Dopo tanti anni di moneta unica siamo più poveri, più indebitati e con molto meno lavoro – Ma tornare indietro significherebbe vanificare tutti i sacrifici fatti fin qui

Dall’avvento dell’euro ad oggi tutti i principali indicatori della condizione economica del nostro Paese sono nettamente peggiorati: la disoccupazione è passata dal 9 al 13%, il rapporto debito/Pil è cresciuto di più di venti punti percentuali mentre l’Istat ha appena certificato come il rapporto deficit/Pil sia ormai arrivato nei primi tre trimestri del 2014 al 3,7%.
Volendo poi fare un irriguardoso paragone calcistico, potremmo dire che se si giocasse oggi Italia-Germania non finirebbe certamente 4 a 3 come nell’epico scontro dell’Azteca: i tedeschi, infatti, ci batterebbero oggi 7 a 0. A tanto ammontano gli indicatori che il Centro studi «ImpresaLavoro» ha analizzato prendendo come base di partenza il 2001 (ultimo anno prima dell’entrata in circolazione dell’euro) e confrontandolo con gli ultimi dati disponibili.
Ne esce un quadro molto chiaro nella sua drammaticità: l’euro ha fortemente avvantaggiato la Germania, aumentando il divario con l’Italia e le rigidità che ci sono state imposte dalla moneta unica ci hanno impedito la flessibilità necessaria a fare riforme importanti in un tempo di crisi.
 
Veniamo ai numeri: il Pil pro-capite tedesco cresce a valore nominale del 29,5%, il nostro “solo” del 17,1%. Se prima dell’euro tra un cittadino di Roma e uno di Berlino c’era una differenza del 16%, oggi il gap è quasi di un terzo (il 28%).
I governi guidati da Schröder e Merkel hanno visto il deficit passare da una cifra di poco superiore al 3% (3,1%) a un surplus di bilancio dello 0,1.
L’Italia, invece, nonostante gli sforzi, è passata dal 3,4% del 2001 al 2,80% del 2013 fino all’attuale 3,7%.
Contemporaneamente, rispetto al Pil, il nostro debito è passato dal 104,70 al 127,9% mentre il loro dal 57,5% si è fermato al 76,9%.
Dove la moneta unica risulta determinata è però nel settore delle esportazioni.
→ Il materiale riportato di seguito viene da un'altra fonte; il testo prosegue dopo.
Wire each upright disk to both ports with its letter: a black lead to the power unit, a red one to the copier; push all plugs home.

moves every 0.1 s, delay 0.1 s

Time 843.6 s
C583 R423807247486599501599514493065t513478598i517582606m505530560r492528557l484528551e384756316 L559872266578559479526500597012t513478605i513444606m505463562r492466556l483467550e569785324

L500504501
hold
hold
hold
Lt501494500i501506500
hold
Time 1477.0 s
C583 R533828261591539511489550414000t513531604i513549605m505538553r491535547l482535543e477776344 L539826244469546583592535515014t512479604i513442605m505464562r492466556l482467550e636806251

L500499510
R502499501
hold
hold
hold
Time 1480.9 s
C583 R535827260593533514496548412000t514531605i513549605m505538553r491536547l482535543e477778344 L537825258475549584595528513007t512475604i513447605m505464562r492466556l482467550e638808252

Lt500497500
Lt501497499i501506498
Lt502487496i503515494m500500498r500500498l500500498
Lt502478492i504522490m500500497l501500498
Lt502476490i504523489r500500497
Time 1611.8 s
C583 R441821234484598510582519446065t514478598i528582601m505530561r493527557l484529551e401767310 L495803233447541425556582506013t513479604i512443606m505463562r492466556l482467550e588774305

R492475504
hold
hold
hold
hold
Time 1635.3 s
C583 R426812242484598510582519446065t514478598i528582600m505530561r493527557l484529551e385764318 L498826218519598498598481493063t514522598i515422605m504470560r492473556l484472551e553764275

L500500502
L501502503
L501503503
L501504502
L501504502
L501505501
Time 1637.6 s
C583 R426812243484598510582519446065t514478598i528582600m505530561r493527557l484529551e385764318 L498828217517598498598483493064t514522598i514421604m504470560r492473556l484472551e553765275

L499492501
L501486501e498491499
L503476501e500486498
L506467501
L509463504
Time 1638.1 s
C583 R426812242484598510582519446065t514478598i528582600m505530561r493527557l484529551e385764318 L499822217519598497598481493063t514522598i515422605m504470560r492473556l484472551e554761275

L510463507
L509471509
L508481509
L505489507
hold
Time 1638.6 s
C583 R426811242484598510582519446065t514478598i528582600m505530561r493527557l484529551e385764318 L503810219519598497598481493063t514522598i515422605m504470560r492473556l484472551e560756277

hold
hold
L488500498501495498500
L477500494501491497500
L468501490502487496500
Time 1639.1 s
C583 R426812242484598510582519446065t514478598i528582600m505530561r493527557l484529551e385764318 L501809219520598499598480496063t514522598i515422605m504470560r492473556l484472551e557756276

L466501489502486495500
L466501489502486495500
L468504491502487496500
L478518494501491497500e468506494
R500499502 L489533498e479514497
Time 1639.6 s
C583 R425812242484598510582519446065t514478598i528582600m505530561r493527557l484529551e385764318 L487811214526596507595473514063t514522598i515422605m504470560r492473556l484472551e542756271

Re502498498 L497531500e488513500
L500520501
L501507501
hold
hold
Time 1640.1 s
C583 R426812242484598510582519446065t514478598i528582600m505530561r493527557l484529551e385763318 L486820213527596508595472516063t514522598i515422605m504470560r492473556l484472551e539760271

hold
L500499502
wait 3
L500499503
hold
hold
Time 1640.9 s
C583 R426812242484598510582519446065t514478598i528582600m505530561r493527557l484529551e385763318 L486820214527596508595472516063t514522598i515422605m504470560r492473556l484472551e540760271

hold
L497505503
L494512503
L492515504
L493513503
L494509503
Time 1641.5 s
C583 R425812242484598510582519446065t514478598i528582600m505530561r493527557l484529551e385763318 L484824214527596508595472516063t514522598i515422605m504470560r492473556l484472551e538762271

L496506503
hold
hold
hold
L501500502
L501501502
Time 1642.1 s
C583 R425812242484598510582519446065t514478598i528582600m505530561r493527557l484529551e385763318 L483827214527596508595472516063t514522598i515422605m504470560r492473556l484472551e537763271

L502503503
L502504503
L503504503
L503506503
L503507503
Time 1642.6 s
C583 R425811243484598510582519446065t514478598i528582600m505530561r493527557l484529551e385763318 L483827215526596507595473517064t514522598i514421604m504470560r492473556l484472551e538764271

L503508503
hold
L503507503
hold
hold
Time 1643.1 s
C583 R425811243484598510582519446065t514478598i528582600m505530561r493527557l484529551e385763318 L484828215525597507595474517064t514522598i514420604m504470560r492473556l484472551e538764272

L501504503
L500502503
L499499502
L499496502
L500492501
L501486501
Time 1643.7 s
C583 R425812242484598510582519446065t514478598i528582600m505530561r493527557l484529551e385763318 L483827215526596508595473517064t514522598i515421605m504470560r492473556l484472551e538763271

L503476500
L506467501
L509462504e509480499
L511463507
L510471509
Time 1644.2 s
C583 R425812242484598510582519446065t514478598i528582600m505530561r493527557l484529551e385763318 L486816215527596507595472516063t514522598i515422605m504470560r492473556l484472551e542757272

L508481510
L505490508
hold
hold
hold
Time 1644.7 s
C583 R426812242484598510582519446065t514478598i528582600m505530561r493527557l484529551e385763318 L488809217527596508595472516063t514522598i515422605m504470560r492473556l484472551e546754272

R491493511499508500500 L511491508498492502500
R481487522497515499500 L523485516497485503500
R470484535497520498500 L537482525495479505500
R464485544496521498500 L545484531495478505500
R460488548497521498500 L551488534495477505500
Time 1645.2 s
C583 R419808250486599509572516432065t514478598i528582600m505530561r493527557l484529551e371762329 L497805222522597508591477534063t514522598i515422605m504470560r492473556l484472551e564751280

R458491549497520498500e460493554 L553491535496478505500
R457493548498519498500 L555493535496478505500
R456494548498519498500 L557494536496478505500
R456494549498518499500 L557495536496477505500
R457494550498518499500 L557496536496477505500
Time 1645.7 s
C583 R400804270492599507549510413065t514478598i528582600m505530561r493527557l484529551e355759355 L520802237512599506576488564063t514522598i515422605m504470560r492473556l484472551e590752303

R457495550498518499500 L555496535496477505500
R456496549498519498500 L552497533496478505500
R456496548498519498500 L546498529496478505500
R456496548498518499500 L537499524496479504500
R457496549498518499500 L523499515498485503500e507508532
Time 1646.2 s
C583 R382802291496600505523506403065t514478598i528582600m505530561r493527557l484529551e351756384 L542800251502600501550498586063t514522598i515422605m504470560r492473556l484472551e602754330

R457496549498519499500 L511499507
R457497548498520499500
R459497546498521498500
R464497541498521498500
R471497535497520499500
L’export tedesco ha visto salire il suo valore nominare dell’84,3% mentre quello italiano è cresciuto del 32,3%: significa che mentre prima della moneta unica l’export tedesco valeva il doppio di quello italiano, oggi vale quasi tre volte tanto (2,8 volte).
 
Quanto alla disoccupazione, in Germania i senza lavoro sono scesi di 2,2 punti mentre la nostra disoccupazione ha fatto segnare un’impennata del 4,4%.
Se prima dell’euro il tasso di disoccupazione italiano era del 20% più elevato di quello tedesco, oggi per ogni disoccupato in Germania ce ne sono addirittura tre nel Belpaese.
«Dall’adozione della moneta unica – osserva il presidente di ImpresaLavoro Massimo Blasoni – non c’è pertanto un solo indicatore economico che non sia peggiorato nel confronto con i tedeschi.
«Crescita, debito, bilancia commerciale. Senza inflazione che ridurrebbe il peso del debito e una valuta più debole in grado di aiutare, o quantomeno non penalizzare, le esportazioni delle nostre aziende anche le riforme di cui si parla da tempo rischiano di non bastare a rilanciare l’economia del nostro paese.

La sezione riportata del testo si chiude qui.